Original poster: "Barton B. Anderson" <bartb@xxxxxxxxxxxxxxxx>

Hi Gerry, All,

Replying to myself I guess. I went ahead and measured Q on my 8.5" secondary.

The precise coil specs are 8.4375" x 39.75", 1,789 turns, 24 awg, closewound.

F1 = 112.9 (kHz). Javatc predicted 112.68, so only 0.19% error. I then tuned generator to half power points (via low-z amp).
Fhigh = 113.1
Flow = 112.7


So, Q = F1/(Fh-Fl) = 282.25

Fraga = 311.94 = 9.52% err

That is the best overall prediction I have ever calc'd! If the Fraga holds well with other coils, then Fraga will likely become the best we have.

My coil here was a bare coil Q measurement out in the backyard away from everything. A 30" square counterpoise was used as ground.
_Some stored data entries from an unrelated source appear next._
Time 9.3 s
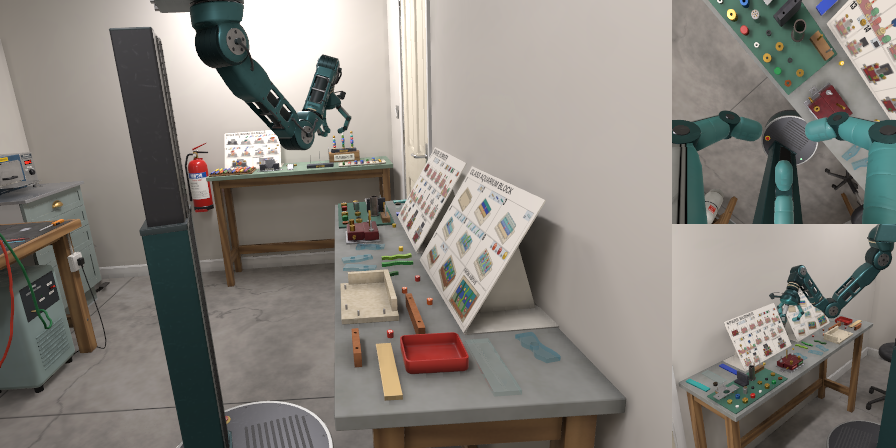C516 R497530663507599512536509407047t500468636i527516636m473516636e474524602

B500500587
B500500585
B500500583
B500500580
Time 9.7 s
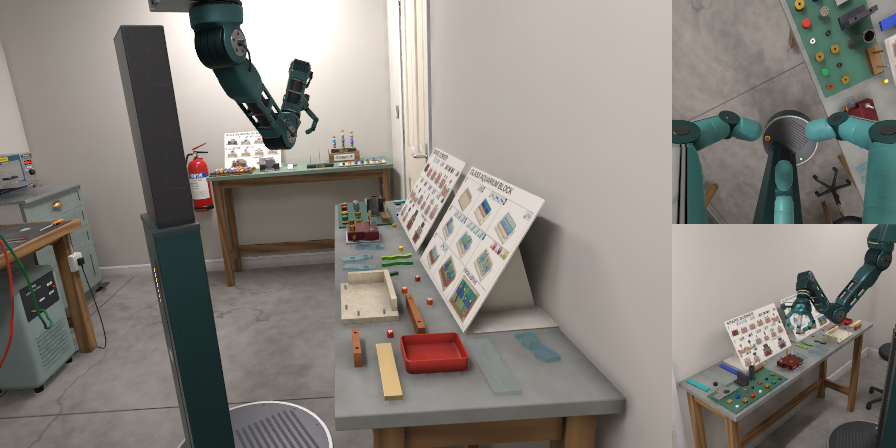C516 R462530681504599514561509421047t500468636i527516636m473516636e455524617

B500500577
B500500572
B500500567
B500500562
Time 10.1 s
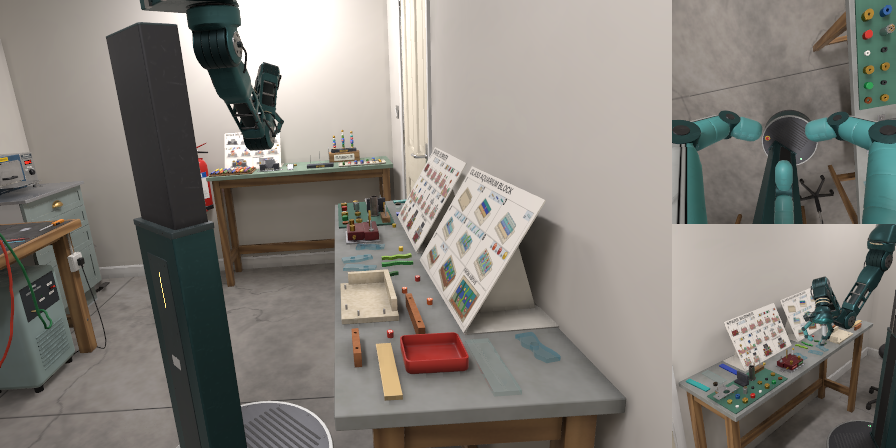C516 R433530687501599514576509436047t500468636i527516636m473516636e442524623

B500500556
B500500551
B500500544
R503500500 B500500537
I use of course all the great tools that Terry Fritz has designed (planewave antenna for the scope measurements for the half power points, low-z amp for a low impedance signal, and a digital frequency meter to attain the fine frequency differentials). The coil was setting on a 15" hdpe bucket. The antenna was about 15 feet away from the coil with height about equal to the top of the coil. I and the equipment was even further. All this allows for high Q measurements. Note that without a good digital readout of the frequency. I wonder if the extra 10% error lies in the dielectric (white pvc former).

Anyway, just wanted to share that measurement.
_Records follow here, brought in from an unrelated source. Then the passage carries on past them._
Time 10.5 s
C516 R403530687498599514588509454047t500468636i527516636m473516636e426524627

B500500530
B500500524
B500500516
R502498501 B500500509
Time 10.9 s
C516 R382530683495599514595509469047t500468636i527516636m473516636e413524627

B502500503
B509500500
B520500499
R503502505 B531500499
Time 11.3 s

In 1995, Malcolm measured a lot coils Q. The coils h/d ranged from 5 down to 1 or less I believe. He also measured bare and loaded coils. Loading the coil certainly drops Q. Thus, when we run our coils with the toroid installed, and in vicinity of the primary coil, our secondary Q is much lower than a bare coil measurement. Smaller h/d's will increase Q, but my coil is pretty normal (4.71:1). However, the turns on this particular coil is higher than the norm. I sure wish I had the coil specs to go along with those measurements Malcolm made. Malcolm, I don't know if you have anything logged on those coils, but it would certainly be neat if you did. ;-)

Something I didn't explain in the previous post was that I typically measure Q of the coil as a whole, not just a bare coil. I don't run a bare coil, I run a loaded coil. However, for the purpose of this exercise, I thought a bare coil is the right place to start.
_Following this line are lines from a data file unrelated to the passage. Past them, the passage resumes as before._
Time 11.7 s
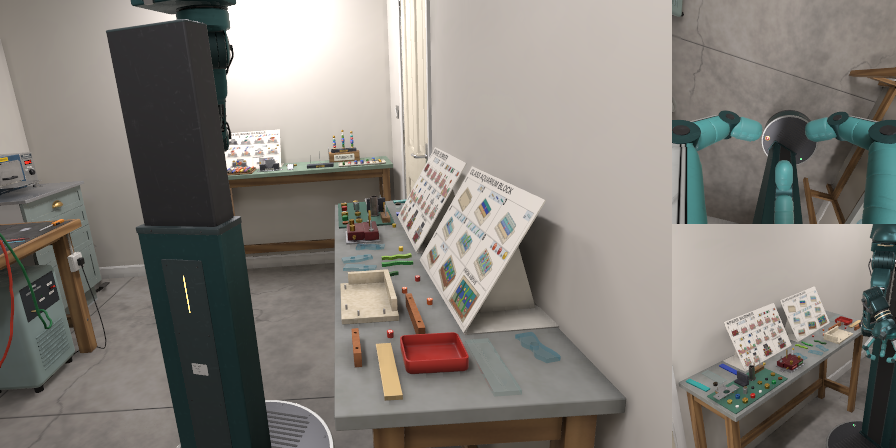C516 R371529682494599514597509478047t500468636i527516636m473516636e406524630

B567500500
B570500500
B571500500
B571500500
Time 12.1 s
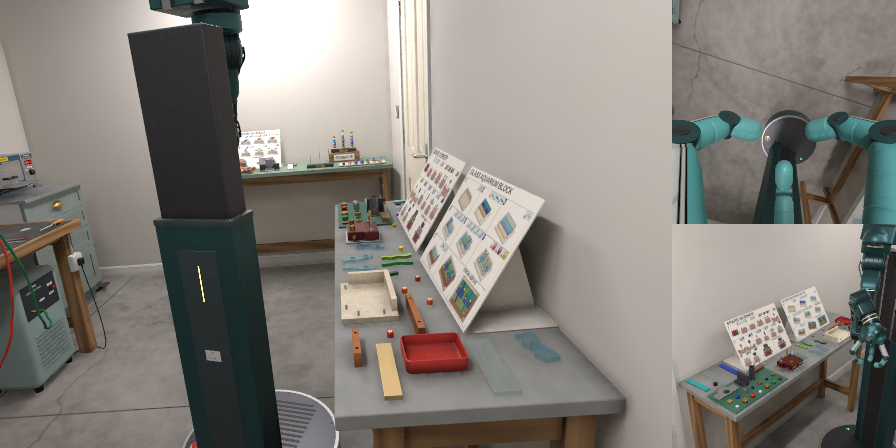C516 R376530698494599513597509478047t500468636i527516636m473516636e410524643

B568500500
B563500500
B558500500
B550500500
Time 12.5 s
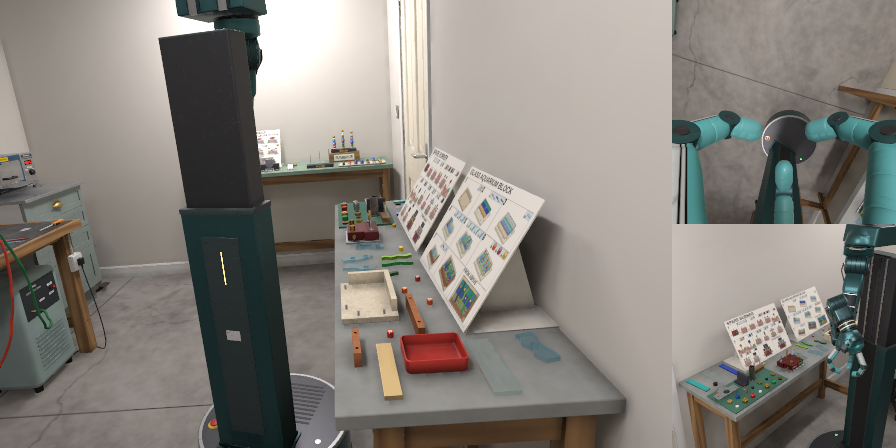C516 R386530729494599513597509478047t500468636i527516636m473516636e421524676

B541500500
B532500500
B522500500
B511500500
Oh, btw, I checked Les and Ces in the equations. It's worse and has twice the error. As Fraga, Terman, Gary, etc. all compare and base their equations from Medhurst, it actually makes sense that the least error would occur with Ldc and Cdc in their particular equations.

Anyway, just wanted to share those measurements.

Take care,
Bart

Tesla list wrote:

Original poster: "Barton B. Anderson" <bartb@xxxxxxxxxxxxxxxx>

Hi Gerry,

Fraga is looking "real". Have you checked your coils predictions with Fraga? I'm showing a Q of 207. My high turn 8.5" coil is showing a Q of 155. If memory serves, that's close to measurement. I'm trying to dig up my misc. Q measurements (scattered via emails, hand written notes, etc.). Anyway, could only get on the internet for a second, but wanted to mention that. I still need to do a lot of verification with the equation and values as I did it rather quickly. But, it certainly ballparked well.

Take care,
Bart

Tesla list wrote:

Original poster: "Gerry  Reynolds" <gerryreynolds@xxxxxxxxxxxxx>

Hi Bart,

After looking at the Fraga equation again, it does look and L and C directly. It uses the product of L and C by virtue of the frequency needed for skin depth. Your Les and Ces are the frequency determining equivalents that are suppose to be accurate to like 1%.
How accurate are Medhurst C and Wheeler L in predicting the correct frequency. I doubt there will be any significant difference especially since f gets sqrt'd which will cut the error in half.


Gerry R.

Original poster: "Barton B. Anderson" <bartb@xxxxxxxxxxxxxxxx>

Also, with Fraga, Gary used Medhurst C and L. I wonder how it plays out with Ces and Les in place of Medhurst? As a matter of fact, I wonder how well a lumped effective L and C would work with all the equations? They probably won't change a great deal (but, I haven't looked at that).